Specifically the issue is with the connection to the media server. P2P between Connect clients works just fine. Media server connectivity had been working at some point in the past, but not now.

What might be going on here is that Asterisk can't make the switch correctly and it might not have anything to do with TURN signalling. I do have more then one trunk setup and I've contemplated that the WebRTC connection might break when a poorly configured trunk is present. I have the system connected to a Barracuda Phone system setup as a peer which in turn serves about a half dozen extensions. However, all SIP connectivity at the moment is working fine. But, I've read of at least one case of FreePBX users complaining about WebRTC failing when a poorly configured trunk was present. Its a theory I've pondered.

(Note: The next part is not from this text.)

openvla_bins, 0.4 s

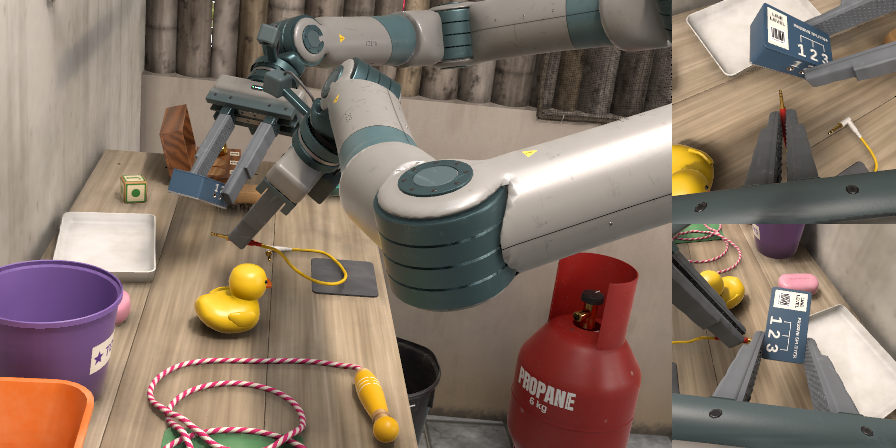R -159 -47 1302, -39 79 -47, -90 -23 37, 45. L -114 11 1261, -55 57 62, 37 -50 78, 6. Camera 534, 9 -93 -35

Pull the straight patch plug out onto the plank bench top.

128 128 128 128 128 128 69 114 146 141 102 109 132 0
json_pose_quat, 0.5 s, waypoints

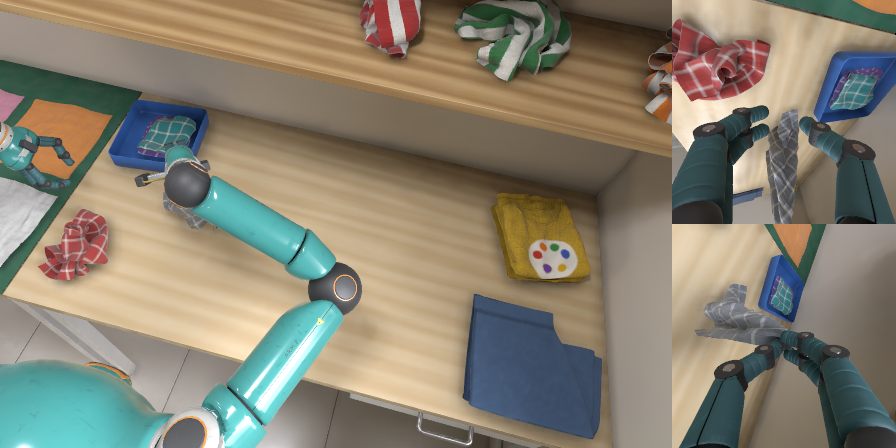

I do have a support package with Thirdlane and had reported these issues via my re-seller. They've been working on the problem as well as I.

Submitted by eugene.voityuk on Mon, 08/20/2018 Permalink

I was just trying to help when you posted to the forum. We were not aware of your problem otherwise or any support arrangements.

Submitted by jredmond on Mon, 08/20/2018 Permalink

Stumbled upon the solution. I had made a change to http.conf to bind it to the LAN interface for AJAM/AMI support for our line of business application to have telephony support. By removing the ability to listen to 127.0.0.1 I broke the WebRTC listener which uses it. Binding it to 0.0.0.0 fixed this and allows both to work while depending on iptables to keep the bad guys out. (Binding to 127.0.0.1 reduces attack surface, but restricts the ability to use AJAM/AMI.)

Submitted by eugene.voityuk on Mon, 08/20/2018 Permalink

I am glad that you have found a solution. 127.0.0.1 is default bindaddr due to security concerns. Thirdlane Connect connects to Nginx, which proxies WebSocket connections to Asterisk, Asterisk sees all connections from Thirdlane Connect as connections from localhost and all peers in 'sip show peer', shows connections from Thirdlane Connect as from localhost (we actually have patched asterisk, to pass through real IP based on Nginx headers information in all places instead of localhost, this will be available on next release). So this is why it is configured to listen only 127.0.0.1. Asterisk has not the best WebSockets implementation and should be always front-ended by some strong proxy. So be careful next time in changes to conf files, and better to ask a question on the forum if you have concerns. Thirdlane platform has grown since introducing Thirdlane Connect, and some internal configuration dependencies might be not obvious. As a summary to this, /var/log/nginx/access.log, is a good starting point if someone tries to troubleshoot connectivity issues in Thirdlane Connect.